I may well have this very wrong, wouldn't be the first time, but wont google loose a hell of a lot of money if they dont return the top results? It might be "easy" to implement technically, but I suspect it will completely muck up their revenue stream.

Perhaps there might be a great irony of this site becoming popular and using google ads to finance it!!!!!!


It isn't always simple for large organisations to copy/implement trivial/common sense things.

While Google has it's head up its' ass^H^H^H social stuff, there doesn't seem to be any effort to actually improve search.


Thanks for the great comparison.


I'd be fascinated to see the kind of SEO that would go on if this took off.

"Bad news-- we're a top 100 hit for several of our main keywords. We'll have to change our URL scheme again."


We can call it Search Engine Pessimization!


Bravo!


clap........................clap


High page rank pages / sites could start holding competitors' pages hostage by linking to them.

Maybe we'd see a resurgence in Flash.


So what we're saying is: "This would be a terrible, terrible thing for the web."


whats flash got to do with anything?

search engines can follow links (sometimes) through flash. and search engines know what the most popular sites are even without counting number of links to sites, so hiding links through flash (or js, whatever) wouldn't help


This reminds of searching the internet in the 90's, I'm finding results from pages I haven't visited or heard of before now.

This is really refreshing.


This is a breath of fresh air - I'm loving the unpredictability of the top results!

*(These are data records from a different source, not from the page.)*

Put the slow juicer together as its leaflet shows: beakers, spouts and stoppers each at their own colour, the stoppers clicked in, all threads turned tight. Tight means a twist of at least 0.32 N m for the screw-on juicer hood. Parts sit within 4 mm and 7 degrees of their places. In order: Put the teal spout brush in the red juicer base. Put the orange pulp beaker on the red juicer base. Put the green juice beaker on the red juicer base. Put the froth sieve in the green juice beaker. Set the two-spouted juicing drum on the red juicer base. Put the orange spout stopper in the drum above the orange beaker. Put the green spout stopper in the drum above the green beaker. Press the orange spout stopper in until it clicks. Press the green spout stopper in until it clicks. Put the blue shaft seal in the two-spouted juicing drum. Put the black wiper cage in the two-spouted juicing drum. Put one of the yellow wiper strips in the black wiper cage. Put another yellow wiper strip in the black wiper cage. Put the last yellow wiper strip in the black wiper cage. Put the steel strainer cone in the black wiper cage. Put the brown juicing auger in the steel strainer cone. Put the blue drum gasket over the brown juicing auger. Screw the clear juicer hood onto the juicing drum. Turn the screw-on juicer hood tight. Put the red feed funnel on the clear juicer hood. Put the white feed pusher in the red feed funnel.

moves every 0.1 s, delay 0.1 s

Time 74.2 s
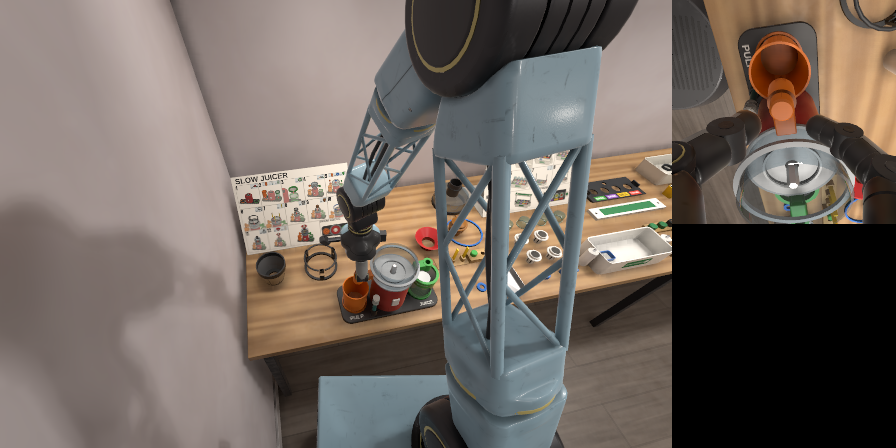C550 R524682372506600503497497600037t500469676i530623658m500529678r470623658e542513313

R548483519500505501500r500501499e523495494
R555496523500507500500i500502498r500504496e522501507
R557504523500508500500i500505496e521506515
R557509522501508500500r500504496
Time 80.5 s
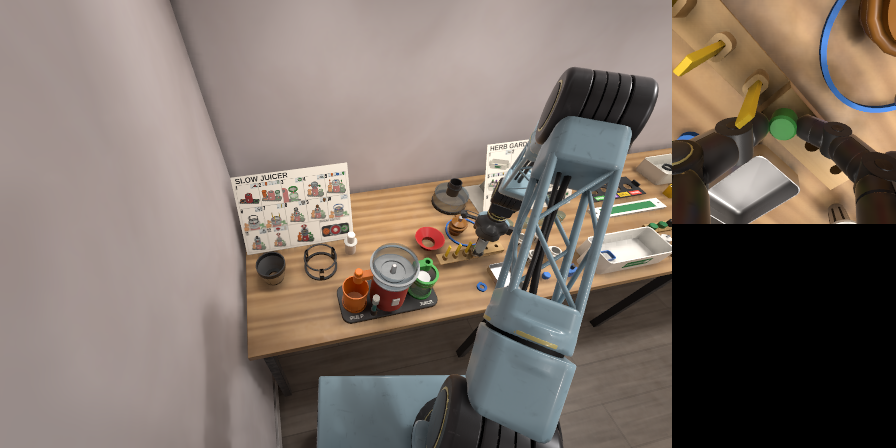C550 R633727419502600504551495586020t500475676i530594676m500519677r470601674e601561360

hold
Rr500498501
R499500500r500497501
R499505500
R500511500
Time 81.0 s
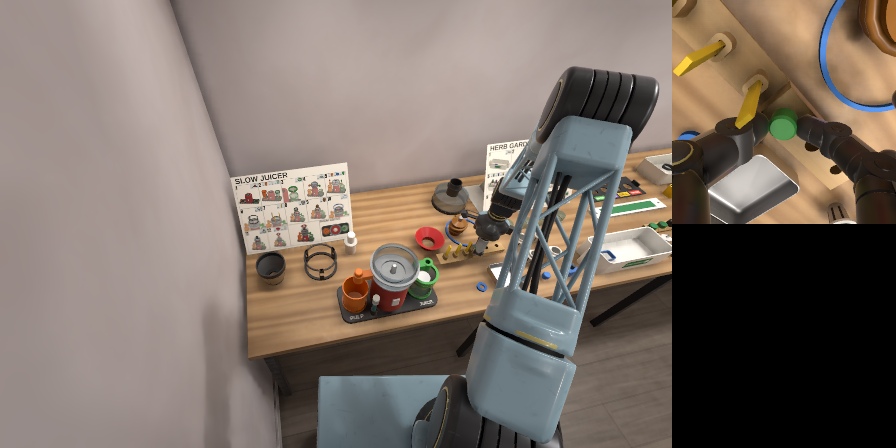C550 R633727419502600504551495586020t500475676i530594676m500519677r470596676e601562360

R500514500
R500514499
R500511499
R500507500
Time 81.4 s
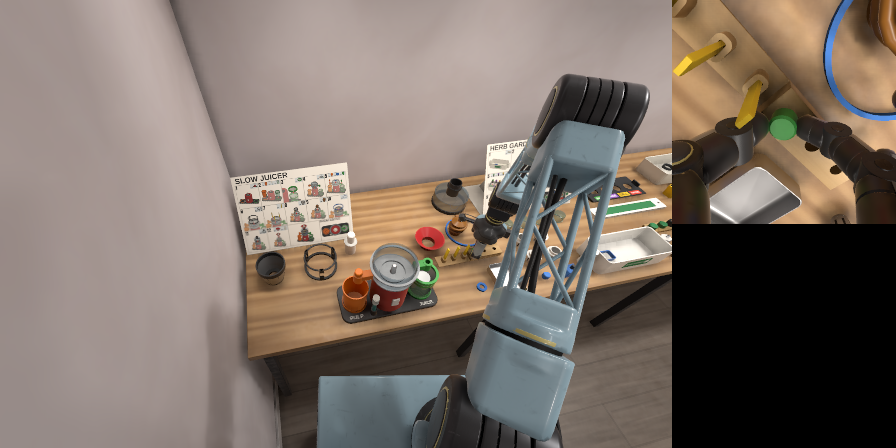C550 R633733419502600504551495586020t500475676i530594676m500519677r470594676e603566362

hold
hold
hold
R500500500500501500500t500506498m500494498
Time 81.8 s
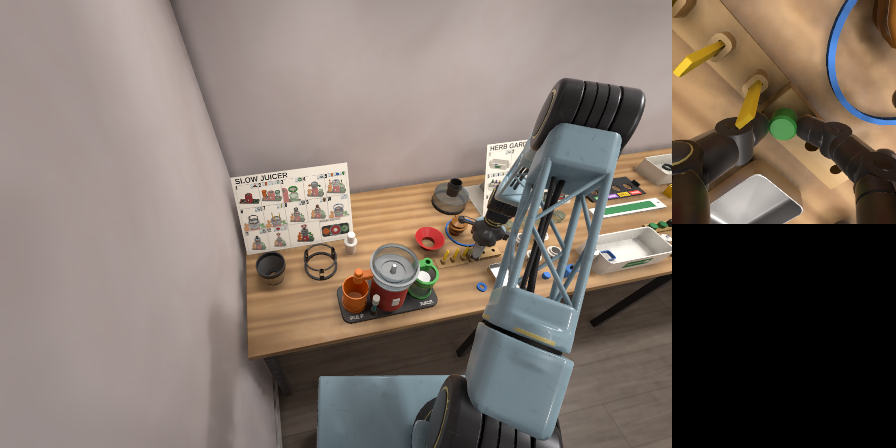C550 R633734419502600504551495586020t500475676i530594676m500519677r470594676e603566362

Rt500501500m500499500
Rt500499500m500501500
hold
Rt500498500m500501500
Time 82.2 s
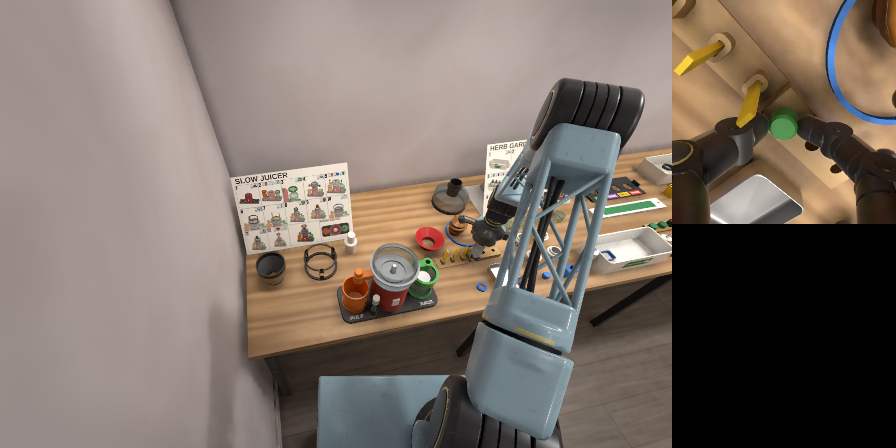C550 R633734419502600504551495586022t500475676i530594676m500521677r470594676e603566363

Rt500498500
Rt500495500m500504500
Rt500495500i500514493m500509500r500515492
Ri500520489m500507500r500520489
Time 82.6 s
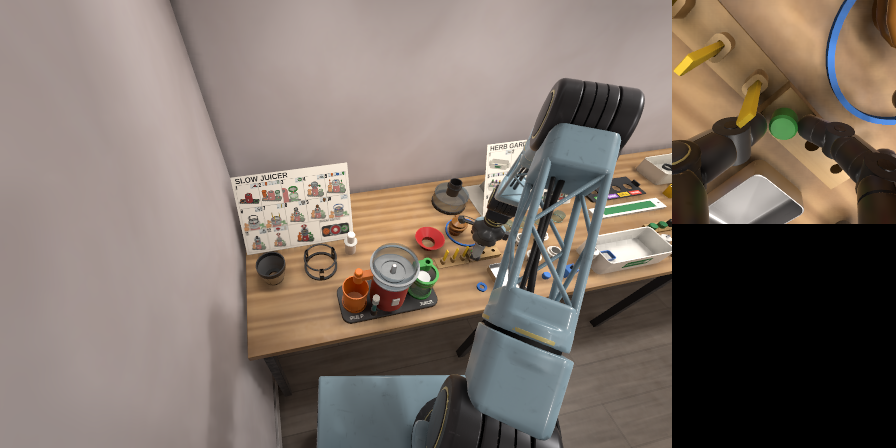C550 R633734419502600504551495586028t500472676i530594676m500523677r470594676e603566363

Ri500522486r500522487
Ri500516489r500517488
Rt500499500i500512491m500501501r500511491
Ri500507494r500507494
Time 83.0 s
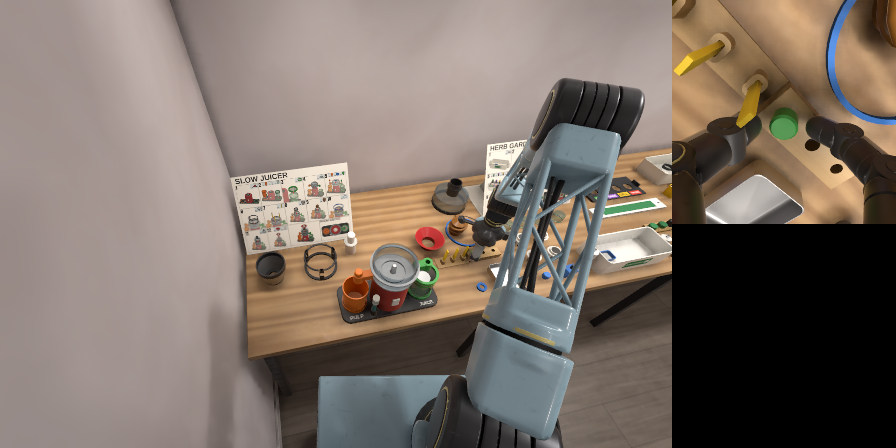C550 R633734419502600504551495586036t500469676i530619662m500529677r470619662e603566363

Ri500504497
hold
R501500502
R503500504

It's like flicking through a new set of 1000 tv channels in a different country.


The positive feedback is awesome.. Thx


Would you share some implementation details.

What's your source for the top million sites; where do you get your site list from for the other results?


Who needs to imagine it? It's here.

Cat is out of the bag.

What is the Alexa list good for? Answer: Filtering out the boring, money-grubbing commercial sites. A truly GREAT idea.

A return to the good 'ole days. The non-commercial web.

Many young people who love today's www never got to experience it as it was before it became overrun with Google-ization and auto-generated garbage.

Take the ball and run with it. We ca reclaim the web. This is only the beginning.


Wow... It felt like using Google 10 years ago. I think you are onto something.


Wow.. awesome comliment..


Usually don't search unless I'm looking for something in particular, but just played with this for a good 15 minutes running random queries. The results are really good and at the same time I'm discovering sites I'd never otherwise see with Google.


Turns out removing the top million results from a search for Google... still returns google. Or google.com.au to be precise.

It's a cool idea, but I'm not sure it's working. I tried "american history" but it wouldn't return anything at all if I changed the "Remove the Top" dropdown.


Good feedback. Right now the filtering is not 100% working for non .com, .net, .org, .co.uk domains. Still working on it.


There's one pretty big flaw with this approach... For certain searches that do not have "millions of results", you get completely unrelated results.

If I search my name then the results are for names similar to mine, but not actually my name. This makes it completely useless for searching my name. I would think that there are many searches with this problem.

I think there needs to be some kind of weighting system used that dynamically decides the cutoff point. One million is a huge over-generalization for all search terms.


The number of results aren't a factor. We are removing results from sites that are in the list of top 1 million most popular web sites. Hope that helps.


Ah, this seems to be the case. It looks like you are dropping my name down to "thousand from results" despite it still saying "million from results".

Very nice!


I like this idea a lot. I came across a nice, concise explanation of a Buffer overflow

http://www.apolis.org/index.php?option=com_content&view=...


This is a copy of the Wikipedia article on buffer overflows.


One of the addition I would make to this search engine is to delete all the Wikipedia clones from the results.


Looks like this idea isn't totally in the free-and-clear from content farms.


Yeah except now you get the content farms that don't know how to rank. A competitive spammy term like "pay day loans" still shows plenty of low quality sites because of the crazy number of sites looking to cash in on the term.


Damnit, you're right.


That's awesome. Maybe we're on to something..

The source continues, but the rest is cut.